Cronache

Cara di Mineo, affiliati alla mafia nigeriana volevano fuggire in Germania

I Pm hanno motivato il fermo per il concreto pericolo di fuga verso la Francia e la Germania di alcuni degli affiliati all’associazione criminale che operava all’interno della struttura di accoglienza

Cara di Mineo, affiliati alla mafia nigeriana volevano fuggire in Germania

La rete mafiosa nigeriana che aveva stabilito una vera e propria base operativa al Cara di Mineo progettava di scappare dall’Italia.

Il piano prevedeva dapprima la fuga verso Napoli, poi il superamento del confine con la Francia ed infine, da lì, il raggiungimento della Germania. Dinanzi al reale e concreto pericolo di un allontanamento dei responsabili, Michela Maresca e Andrea Bonomo, pubblici ministeri della Direzione distrettuale antimafia, hanno disposto l’arresto dei 19 nigeriani coinvolti, a vario titolo, nei loschi giri della associazione. Una vera e propria cellula criminale, che si occupava di gestire il traffico e la distribuzione di ingenti quantitativi di sostanze stupefacenti, e per accedere alla quale erano previsti dei rituali di affiliazione violenti e sanguinari.

Nel provvedimento, con espressioni riportate da “CataniaToday”, i Pm parlano di due “importanti membri dell’organizzazione” pronti a lasciare il Cara di Mineo per trovare rifugio in uno stato estero, “verosimilmente la Francia”. Si tratta di Courage Omogbia (detto Courage Victor) e di Michale Okova (noto come Kobo), risultati tra i responsabili di una violenta rissa nel Cara di Mineo nonché indagati perché ritenuti invischiati in loschi affari all’interno della struttura.

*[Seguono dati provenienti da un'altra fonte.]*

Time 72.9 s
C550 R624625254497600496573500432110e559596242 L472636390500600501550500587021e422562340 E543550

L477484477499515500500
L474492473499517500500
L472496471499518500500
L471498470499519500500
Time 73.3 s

Queste informazioni sono potute giungere fino alle orecchie degli investigatori della questura di Catania grazie ad alcune intercettazioni telefoniche, quelle tra Emmanuel Monday (Ozed) e William Hugba (Unoma).

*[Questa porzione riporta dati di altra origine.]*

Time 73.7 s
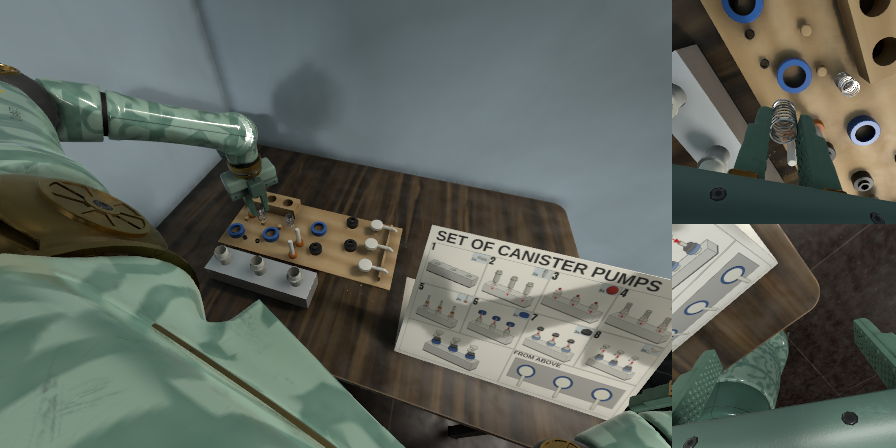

In una di queste il primo rivela a Unoma di aver contattato Kobo attraverso un altro nigeriano, noto come “Abo”. Kobo si diceva in procinto di lasciare l’Italia in compagnia di altri due connazionali. Nella medesima comunicazione, come riportato nel provvedimento dei Pm, “emergeva inoltre che Okova e Omogbia, avevano raggiunto Napoli con altri soggetti e che erano in attesa di partire.

Ozed riferisce ad Unoma parte del contenuto di quella chiamata. “Loro sono per strada, durante la conversazione si sentiva che loro erano sul pullman. Sono partiti tutti assieme, anzi Kobo mi ha raccontato parecchie cose dicendomi anche che a Mineo non è un campo dove noi dobbiamo rimanere. Lui mi ha raccontato parecchie cose ed io gli ho detto che lui ha la sua vita e deve gestirsela come vuole. Sicuramente andranno in Francia.

Lo stesso Ozed manifesta la propria intenzione di fuggire in Germania, dove poteva far conto su un appoggio. “A fine mese anche io andrò via, voglio andarmene in Germania. Si sta bene e ci sono tutti i miei amici. Per il pericolo di fuga più che concreto, è dunque arrivata la sentenza. “Esiste la ragionevole probabilità che gli stessi indagati, temendo provvedimenti restrittivi ove non si intervenisse immediatamente farebbero certamente perdere le proprie tracce.

Peraltro trattandosi di soggetti organicamente inseriti, anche con ruoli di rilievo, in una associazione internazionale di tipo mafioso con rilevanti mezzi, certamente possono godere del necessario supporto logistico in vari Stati per rendersi irreperibili”.